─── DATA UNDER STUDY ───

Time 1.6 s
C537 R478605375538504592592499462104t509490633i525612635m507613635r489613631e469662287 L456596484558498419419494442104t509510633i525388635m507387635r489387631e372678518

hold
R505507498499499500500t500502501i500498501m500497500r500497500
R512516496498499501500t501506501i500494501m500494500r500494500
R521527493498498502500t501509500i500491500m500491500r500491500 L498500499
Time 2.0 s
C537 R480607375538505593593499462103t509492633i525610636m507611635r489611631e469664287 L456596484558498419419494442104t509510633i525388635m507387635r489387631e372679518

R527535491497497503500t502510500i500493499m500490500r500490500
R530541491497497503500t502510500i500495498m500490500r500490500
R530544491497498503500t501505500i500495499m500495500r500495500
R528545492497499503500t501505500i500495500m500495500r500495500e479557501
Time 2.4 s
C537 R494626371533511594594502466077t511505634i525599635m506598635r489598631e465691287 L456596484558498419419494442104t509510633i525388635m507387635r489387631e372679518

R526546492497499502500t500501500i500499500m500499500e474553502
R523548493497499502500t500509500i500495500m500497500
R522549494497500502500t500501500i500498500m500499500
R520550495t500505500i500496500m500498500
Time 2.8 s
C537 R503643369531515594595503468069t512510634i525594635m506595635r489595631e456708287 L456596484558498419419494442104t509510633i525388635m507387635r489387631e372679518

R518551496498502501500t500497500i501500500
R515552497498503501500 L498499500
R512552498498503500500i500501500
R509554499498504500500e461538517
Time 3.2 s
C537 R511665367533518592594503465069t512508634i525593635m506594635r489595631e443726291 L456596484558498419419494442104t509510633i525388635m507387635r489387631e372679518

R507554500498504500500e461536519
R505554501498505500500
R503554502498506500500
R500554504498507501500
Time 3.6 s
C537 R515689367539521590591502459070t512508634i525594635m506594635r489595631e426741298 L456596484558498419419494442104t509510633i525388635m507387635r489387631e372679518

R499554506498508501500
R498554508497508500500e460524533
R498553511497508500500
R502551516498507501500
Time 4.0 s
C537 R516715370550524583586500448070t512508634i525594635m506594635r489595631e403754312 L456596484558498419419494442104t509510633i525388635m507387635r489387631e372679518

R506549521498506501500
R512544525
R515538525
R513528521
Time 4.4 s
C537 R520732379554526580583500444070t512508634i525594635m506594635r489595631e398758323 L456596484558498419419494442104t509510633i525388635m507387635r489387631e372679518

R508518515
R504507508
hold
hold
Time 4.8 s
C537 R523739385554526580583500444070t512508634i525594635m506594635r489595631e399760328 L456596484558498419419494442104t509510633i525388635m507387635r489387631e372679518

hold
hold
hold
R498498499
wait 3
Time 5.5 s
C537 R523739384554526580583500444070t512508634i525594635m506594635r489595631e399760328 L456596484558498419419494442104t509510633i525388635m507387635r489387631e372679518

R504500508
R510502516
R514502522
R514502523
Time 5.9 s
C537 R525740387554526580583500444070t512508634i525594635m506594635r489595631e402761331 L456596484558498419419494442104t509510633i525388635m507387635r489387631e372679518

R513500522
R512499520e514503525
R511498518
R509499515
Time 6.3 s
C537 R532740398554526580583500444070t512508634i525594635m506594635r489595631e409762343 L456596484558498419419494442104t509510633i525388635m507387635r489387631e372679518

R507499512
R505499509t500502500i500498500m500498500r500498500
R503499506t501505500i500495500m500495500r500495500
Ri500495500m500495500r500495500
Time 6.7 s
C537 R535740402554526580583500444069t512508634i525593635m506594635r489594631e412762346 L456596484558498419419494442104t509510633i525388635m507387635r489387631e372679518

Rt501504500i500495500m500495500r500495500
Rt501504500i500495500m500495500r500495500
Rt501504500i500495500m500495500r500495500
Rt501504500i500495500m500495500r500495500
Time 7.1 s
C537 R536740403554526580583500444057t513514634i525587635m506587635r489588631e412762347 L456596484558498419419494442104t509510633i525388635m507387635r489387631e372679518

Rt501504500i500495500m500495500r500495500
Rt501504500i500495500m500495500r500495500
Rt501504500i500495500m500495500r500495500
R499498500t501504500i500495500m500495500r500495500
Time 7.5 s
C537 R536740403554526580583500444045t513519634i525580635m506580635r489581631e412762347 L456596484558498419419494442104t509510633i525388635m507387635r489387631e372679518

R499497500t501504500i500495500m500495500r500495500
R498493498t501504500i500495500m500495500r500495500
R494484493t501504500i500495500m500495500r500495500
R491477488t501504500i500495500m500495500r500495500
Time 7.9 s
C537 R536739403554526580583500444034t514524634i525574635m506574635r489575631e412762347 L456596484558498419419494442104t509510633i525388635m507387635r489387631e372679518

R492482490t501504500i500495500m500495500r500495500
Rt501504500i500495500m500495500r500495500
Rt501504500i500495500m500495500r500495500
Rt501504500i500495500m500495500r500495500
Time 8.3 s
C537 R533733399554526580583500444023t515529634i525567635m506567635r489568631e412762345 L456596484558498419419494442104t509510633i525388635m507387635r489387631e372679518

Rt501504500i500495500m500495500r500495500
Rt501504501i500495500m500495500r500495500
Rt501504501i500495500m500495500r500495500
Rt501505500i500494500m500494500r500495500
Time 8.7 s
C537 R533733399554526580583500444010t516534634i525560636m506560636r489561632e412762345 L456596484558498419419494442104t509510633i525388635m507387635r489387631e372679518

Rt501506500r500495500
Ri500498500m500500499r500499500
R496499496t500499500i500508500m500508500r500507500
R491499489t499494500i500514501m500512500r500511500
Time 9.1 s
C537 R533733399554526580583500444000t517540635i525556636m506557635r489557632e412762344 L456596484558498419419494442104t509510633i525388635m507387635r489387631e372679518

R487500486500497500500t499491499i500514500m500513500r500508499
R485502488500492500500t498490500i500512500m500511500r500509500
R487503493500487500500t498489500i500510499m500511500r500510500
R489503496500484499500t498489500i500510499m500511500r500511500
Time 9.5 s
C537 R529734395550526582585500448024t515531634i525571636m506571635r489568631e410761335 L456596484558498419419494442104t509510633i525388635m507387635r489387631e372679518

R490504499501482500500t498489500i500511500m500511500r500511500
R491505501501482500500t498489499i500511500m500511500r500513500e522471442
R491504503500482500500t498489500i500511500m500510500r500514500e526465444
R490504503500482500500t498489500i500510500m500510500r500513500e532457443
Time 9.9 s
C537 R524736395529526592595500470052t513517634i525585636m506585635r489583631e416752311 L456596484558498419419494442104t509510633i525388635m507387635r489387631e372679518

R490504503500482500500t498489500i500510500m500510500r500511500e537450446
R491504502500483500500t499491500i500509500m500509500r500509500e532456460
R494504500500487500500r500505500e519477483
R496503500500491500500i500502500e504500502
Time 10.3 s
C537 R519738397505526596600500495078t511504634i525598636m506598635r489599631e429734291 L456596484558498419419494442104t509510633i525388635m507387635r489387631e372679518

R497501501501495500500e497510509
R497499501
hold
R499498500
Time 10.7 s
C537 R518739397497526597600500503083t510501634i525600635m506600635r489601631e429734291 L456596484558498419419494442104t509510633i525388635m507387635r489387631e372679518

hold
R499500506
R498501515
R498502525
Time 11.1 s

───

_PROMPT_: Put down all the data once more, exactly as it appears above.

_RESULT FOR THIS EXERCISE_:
Time 1.6 s
C537 R478605375538504592592499462104t509490633i525612635m507613635r489613631e469662287 L456596484558498419419494442104t509510633i525388635m507387635r489387631e372678518

hold
R505507498499499500500t500502501i500498501m500497500r500497500
R512516496498499501500t501506501i500494501m500494500r500494500
R521527493498498502500t501509500i500491500m500491500r500491500 L498500499
Time 2.0 s
C537 R480607375538505593593499462103t509492633i525610636m507611635r489611631e469664287 L456596484558498419419494442104t509510633i525388635m507387635r489387631e372679518

R527535491497497503500t502510500i500493499m500490500r500490500
R530541491497497503500t502510500i500495498m500490500r500490500
R530544491497498503500t501505500i500495499m500495500r500495500
R528545492497499503500t501505500i500495500m500495500r500495500e479557501
Time 2.4 s
C537 R494626371533511594594502466077t511505634i525599635m506598635r489598631e465691287 L456596484558498419419494442104t509510633i525388635m507387635r489387631e372679518

R526546492497499502500t500501500i500499500m500499500e474553502
R523548493497499502500t500509500i500495500m500497500
R522549494497500502500t500501500i500498500m500499500
R520550495t500505500i500496500m500498500
Time 2.8 s
C537 R503643369531515594595503468069t512510634i525594635m506595635r489595631e456708287 L456596484558498419419494442104t509510633i525388635m507387635r489387631e372679518

R518551496498502501500t500497500i501500500
R515552497498503501500 L498499500
R512552498498503500500i500501500
R509554499498504500500e461538517
Time 3.2 s
C537 R511665367533518592594503465069t512508634i525593635m506594635r489595631e443726291 L456596484558498419419494442104t509510633i525388635m507387635r489387631e372679518

R507554500498504500500e461536519
R505554501498505500500
R503554502498506500500
R500554504498507501500
Time 3.6 s
C537 R515689367539521590591502459070t512508634i525594635m506594635r489595631e426741298 L456596484558498419419494442104t509510633i525388635m507387635r489387631e372679518

R499554506498508501500
R498554508497508500500e460524533
R498553511497508500500
R502551516498507501500
Time 4.0 s
C537 R516715370550524583586500448070t512508634i525594635m506594635r489595631e403754312 L456596484558498419419494442104t509510633i525388635m507387635r489387631e372679518

R506549521498506501500
R512544525
R515538525
R513528521
Time 4.4 s
C537 R520732379554526580583500444070t512508634i525594635m506594635r489595631e398758323 L456596484558498419419494442104t509510633i525388635m507387635r489387631e372679518

R508518515
R504507508
hold
hold
Time 4.8 s
C537 R523739385554526580583500444070t512508634i525594635m506594635r489595631e399760328 L456596484558498419419494442104t509510633i525388635m507387635r489387631e372679518

hold
hold
hold
R498498499
wait 3
Time 5.5 s
C537 R523739384554526580583500444070t512508634i525594635m506594635r489595631e399760328 L456596484558498419419494442104t509510633i525388635m507387635r489387631e372679518

R504500508
R510502516
R514502522
R514502523
Time 5.9 s
C537 R525740387554526580583500444070t512508634i525594635m506594635r489595631e402761331 L456596484558498419419494442104t509510633i525388635m507387635r489387631e372679518

R513500522
R512499520e514503525
R511498518
R509499515
Time 6.3 s
C537 R532740398554526580583500444070t512508634i525594635m506594635r489595631e409762343 L456596484558498419419494442104t509510633i525388635m507387635r489387631e372679518

R507499512
R505499509t500502500i500498500m500498500r500498500
R503499506t501505500i500495500m500495500r500495500
Ri500495500m500495500r500495500
Time 6.7 s
C537 R535740402554526580583500444069t512508634i525593635m506594635r489594631e412762346 L456596484558498419419494442104t509510633i525388635m507387635r489387631e372679518

Rt501504500i500495500m500495500r500495500
Rt501504500i500495500m500495500r500495500
Rt501504500i500495500m500495500r500495500
Rt501504500i500495500m500495500r500495500
Time 7.1 s
C537 R536740403554526580583500444057t513514634i525587635m506587635r489588631e412762347 L456596484558498419419494442104t509510633i525388635m507387635r489387631e372679518

Rt501504500i500495500m500495500r500495500
Rt501504500i500495500m500495500r500495500
Rt501504500i500495500m500495500r500495500
R499498500t501504500i500495500m500495500r500495500
Time 7.5 s
C537 R536740403554526580583500444045t513519634i525580635m506580635r489581631e412762347 L456596484558498419419494442104t509510633i525388635m507387635r489387631e372679518

R499497500t501504500i500495500m500495500r500495500
R498493498t501504500i500495500m500495500r500495500
R494484493t501504500i500495500m500495500r500495500
R491477488t501504500i500495500m500495500r500495500
Time 7.9 s
C537 R536739403554526580583500444034t514524634i525574635m506574635r489575631e412762347 L456596484558498419419494442104t509510633i525388635m507387635r489387631e372679518

R492482490t501504500i500495500m500495500r500495500
Rt501504500i500495500m500495500r500495500
Rt501504500i500495500m500495500r500495500
Rt501504500i500495500m500495500r500495500
Time 8.3 s
C537 R533733399554526580583500444023t515529634i525567635m506567635r489568631e412762345 L456596484558498419419494442104t509510633i525388635m507387635r489387631e372679518

Rt501504500i500495500m500495500r500495500
Rt501504501i500495500m500495500r500495500
Rt501504501i500495500m500495500r500495500
Rt501505500i500494500m500494500r500495500
Time 8.7 s
C537 R533733399554526580583500444010t516534634i525560636m506560636r489561632e412762345 L456596484558498419419494442104t509510633i525388635m507387635r489387631e372679518

Rt501506500r500495500
Ri500498500m500500499r500499500
R496499496t500499500i500508500m500508500r500507500
R491499489t499494500i500514501m500512500r500511500
Time 9.1 s
C537 R533733399554526580583500444000t517540635i525556636m506557635r489557632e412762344 L456596484558498419419494442104t509510633i525388635m507387635r489387631e372679518

R487500486500497500500t499491499i500514500m500513500r500508499
R485502488500492500500t498490500i500512500m500511500r500509500
R487503493500487500500t498489500i500510499m500511500r500510500
R489503496500484499500t498489500i500510499m500511500r500511500
Time 9.5 s
C537 R529734395550526582585500448024t515531634i525571636m506571635r489568631e410761335 L456596484558498419419494442104t509510633i525388635m507387635r489387631e372679518

R490504499501482500500t498489500i500511500m500511500r500511500
R491505501501482500500t498489499i500511500m500511500r500513500e522471442
R491504503500482500500t498489500i500511500m500510500r500514500e526465444
R490504503500482500500t498489500i500510500m500510500r500513500e532457443
Time 9.9 s
C537 R524736395529526592595500470052t513517634i525585636m506585635r489583631e416752311 L456596484558498419419494442104t509510633i525388635m507387635r489387631e372679518

R490504503500482500500t498489500i500510500m500510500r500511500e537450446
R491504502500483500500t499491500i500509500m500509500r500509500e532456460
R494504500500487500500r500505500e519477483
R496503500500491500500i500502500e504500502
Time 10.3 s
C537 R519738397505526596600500495078t511504634i525598636m506598635r489599631e429734291 L456596484558498419419494442104t509510633i525388635m507387635r489387631e372679518

R497501501501495500500e497510509
R497499501
hold
R499498500
Time 10.7 s
C537 R518739397497526597600500503083t510501634i525600635m506600635r489601631e429734291 L456596484558498419419494442104t509510633i525388635m507387635r489387631e372679518

hold
R499500506
R498501515
R498502525
Time 11.1 s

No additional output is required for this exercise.